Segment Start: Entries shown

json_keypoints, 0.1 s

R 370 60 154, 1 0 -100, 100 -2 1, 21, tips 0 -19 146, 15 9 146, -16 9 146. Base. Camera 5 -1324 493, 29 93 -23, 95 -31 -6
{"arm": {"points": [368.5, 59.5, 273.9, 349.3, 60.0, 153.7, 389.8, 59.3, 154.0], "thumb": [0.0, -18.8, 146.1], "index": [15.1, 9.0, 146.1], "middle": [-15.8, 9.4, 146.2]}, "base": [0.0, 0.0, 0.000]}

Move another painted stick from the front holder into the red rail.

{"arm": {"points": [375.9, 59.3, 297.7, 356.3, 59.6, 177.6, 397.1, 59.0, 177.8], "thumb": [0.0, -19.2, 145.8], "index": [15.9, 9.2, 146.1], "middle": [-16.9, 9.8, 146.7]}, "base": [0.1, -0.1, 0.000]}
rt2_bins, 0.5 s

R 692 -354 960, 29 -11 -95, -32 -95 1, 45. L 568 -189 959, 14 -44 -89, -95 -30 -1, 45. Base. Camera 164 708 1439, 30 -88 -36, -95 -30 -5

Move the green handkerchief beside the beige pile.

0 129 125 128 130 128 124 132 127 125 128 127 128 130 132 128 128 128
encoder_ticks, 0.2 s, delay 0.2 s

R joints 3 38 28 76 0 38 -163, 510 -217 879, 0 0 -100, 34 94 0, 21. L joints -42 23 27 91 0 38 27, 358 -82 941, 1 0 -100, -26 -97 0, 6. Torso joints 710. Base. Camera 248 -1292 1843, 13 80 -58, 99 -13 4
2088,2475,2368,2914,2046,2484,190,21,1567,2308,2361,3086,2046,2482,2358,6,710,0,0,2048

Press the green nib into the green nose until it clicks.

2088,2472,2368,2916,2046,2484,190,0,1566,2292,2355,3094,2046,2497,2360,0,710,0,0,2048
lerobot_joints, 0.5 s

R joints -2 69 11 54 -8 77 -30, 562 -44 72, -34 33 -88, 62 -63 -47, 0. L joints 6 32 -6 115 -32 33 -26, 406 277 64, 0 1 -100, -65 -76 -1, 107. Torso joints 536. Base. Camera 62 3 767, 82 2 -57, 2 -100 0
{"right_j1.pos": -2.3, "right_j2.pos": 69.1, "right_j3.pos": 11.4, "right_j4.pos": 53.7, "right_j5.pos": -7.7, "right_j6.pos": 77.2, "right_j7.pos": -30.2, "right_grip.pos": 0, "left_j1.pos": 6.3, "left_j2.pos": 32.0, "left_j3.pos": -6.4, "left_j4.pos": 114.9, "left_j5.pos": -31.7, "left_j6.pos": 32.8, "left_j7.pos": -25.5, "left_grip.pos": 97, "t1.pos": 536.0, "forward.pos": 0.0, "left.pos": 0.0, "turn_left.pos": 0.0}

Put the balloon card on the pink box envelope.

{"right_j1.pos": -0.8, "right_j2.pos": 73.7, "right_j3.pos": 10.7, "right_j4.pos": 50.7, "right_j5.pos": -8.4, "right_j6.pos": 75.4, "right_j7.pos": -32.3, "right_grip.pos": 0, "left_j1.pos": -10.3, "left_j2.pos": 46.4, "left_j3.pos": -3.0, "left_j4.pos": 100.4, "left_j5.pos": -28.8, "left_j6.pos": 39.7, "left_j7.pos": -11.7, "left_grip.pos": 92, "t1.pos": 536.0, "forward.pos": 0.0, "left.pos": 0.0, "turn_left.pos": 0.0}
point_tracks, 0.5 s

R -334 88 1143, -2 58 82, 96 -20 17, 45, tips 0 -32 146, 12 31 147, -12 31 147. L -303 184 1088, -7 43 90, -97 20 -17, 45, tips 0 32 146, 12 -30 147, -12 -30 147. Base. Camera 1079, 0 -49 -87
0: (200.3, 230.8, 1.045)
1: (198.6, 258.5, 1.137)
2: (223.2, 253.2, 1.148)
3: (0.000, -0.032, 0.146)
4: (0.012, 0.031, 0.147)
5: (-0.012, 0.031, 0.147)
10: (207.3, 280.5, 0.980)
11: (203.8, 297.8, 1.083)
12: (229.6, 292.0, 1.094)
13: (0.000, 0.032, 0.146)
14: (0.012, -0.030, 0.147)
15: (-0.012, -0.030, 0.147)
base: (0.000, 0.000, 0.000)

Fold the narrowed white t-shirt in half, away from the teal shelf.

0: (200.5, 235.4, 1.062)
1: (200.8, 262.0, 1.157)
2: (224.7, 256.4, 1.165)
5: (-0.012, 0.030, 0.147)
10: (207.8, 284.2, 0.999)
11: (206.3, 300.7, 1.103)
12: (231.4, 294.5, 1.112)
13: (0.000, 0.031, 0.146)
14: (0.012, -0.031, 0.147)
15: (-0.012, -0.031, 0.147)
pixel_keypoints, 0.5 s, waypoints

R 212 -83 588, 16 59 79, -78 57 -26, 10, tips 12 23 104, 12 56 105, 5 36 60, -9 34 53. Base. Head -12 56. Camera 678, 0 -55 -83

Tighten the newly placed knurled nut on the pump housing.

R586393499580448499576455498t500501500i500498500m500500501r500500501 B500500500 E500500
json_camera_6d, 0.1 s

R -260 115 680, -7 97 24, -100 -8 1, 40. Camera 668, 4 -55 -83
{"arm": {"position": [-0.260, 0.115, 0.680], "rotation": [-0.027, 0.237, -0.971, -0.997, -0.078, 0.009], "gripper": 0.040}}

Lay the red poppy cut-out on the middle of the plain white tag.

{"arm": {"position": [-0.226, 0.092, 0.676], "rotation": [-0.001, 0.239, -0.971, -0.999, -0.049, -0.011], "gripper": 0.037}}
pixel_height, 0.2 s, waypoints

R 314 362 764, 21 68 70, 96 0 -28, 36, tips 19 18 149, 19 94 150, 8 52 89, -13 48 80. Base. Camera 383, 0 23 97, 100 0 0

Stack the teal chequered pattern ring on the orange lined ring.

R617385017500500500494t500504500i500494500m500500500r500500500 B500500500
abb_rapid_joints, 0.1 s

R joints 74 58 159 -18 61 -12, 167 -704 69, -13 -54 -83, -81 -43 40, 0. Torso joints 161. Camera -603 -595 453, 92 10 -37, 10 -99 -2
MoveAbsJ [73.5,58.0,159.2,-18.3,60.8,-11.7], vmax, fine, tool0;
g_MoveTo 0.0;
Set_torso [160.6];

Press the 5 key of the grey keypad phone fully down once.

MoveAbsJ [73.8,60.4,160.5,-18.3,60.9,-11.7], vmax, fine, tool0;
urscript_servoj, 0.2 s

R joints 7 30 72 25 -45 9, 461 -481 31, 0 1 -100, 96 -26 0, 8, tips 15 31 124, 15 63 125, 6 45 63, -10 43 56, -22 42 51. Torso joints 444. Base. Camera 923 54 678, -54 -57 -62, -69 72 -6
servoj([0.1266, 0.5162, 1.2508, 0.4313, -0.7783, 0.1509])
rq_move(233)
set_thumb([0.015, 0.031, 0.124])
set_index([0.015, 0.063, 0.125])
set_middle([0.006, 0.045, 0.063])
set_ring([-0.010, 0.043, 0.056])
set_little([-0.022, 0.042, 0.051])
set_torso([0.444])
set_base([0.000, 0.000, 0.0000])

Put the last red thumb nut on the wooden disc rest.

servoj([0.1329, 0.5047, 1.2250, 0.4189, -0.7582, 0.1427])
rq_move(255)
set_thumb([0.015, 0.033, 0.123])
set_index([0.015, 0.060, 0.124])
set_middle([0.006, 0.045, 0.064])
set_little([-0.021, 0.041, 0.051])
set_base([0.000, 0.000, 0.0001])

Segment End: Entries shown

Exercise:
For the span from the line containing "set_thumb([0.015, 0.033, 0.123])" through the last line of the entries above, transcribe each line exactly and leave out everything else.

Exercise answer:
set_thumb([0.015, 0.033, 0.123])
set_index([0.015, 0.060, 0.124])
set_middle([0.006, 0.045, 0.064])
set_little([-0.021, 0.041, 0.051])
set_base([0.000, 0.000, 0.0001])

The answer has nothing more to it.